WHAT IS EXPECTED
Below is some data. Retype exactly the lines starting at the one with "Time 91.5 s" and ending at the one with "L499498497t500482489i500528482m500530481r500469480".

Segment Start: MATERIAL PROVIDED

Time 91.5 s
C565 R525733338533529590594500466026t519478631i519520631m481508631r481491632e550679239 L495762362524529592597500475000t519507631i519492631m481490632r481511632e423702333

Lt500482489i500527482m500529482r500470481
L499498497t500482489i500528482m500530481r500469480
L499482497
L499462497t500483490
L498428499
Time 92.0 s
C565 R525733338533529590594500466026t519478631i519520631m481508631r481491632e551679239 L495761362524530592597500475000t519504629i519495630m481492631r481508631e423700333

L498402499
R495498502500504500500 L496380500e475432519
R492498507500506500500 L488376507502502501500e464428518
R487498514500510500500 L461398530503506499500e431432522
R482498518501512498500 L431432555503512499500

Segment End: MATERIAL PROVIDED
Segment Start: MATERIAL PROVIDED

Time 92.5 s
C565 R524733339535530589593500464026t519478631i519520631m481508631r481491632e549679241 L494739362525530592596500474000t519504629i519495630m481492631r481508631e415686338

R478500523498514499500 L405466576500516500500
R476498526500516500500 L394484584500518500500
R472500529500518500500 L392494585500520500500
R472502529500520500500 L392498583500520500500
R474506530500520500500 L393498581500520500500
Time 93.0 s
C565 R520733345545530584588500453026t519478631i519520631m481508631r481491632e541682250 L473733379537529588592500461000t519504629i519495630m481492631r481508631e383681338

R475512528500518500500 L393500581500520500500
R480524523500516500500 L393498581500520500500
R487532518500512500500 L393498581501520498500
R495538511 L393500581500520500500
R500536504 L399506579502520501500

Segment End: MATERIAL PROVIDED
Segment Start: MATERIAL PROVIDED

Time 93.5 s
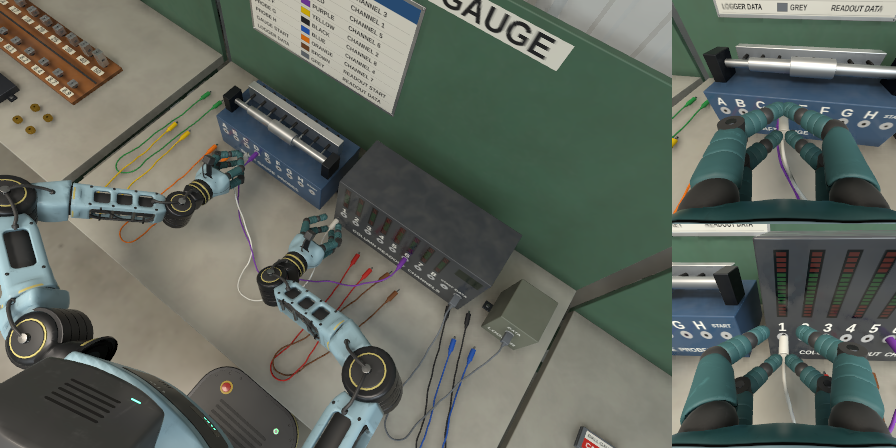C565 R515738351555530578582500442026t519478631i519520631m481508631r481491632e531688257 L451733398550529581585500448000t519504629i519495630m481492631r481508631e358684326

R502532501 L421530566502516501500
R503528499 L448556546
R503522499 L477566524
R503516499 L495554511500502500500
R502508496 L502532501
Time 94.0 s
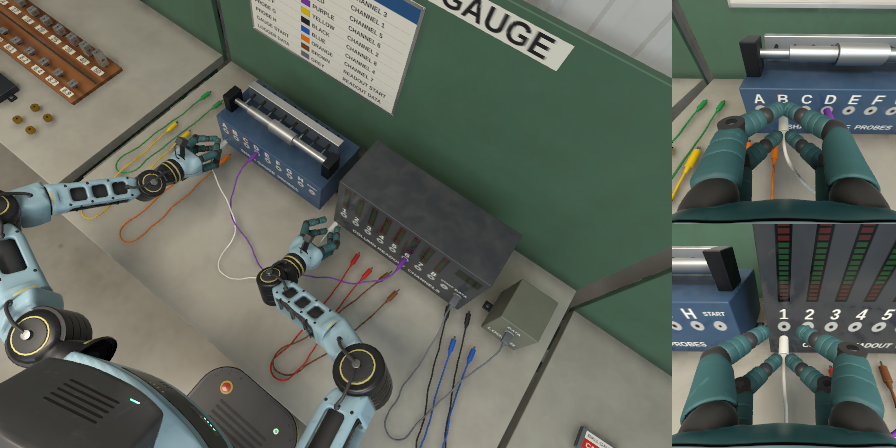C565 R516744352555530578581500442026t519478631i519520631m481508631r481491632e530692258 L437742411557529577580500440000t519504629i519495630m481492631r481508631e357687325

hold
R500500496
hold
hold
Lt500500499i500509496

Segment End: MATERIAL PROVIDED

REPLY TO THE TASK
Time 91.5 s
C565 R525733338533529590594500466026t519478631i519520631m481508631r481491632e550679239 L495762362524529592597500475000t519507631i519492631m481490632r481511632e423702333

Lt500482489i500527482m500529482r500470481
L499498497t500482489i500528482m500530481r500469480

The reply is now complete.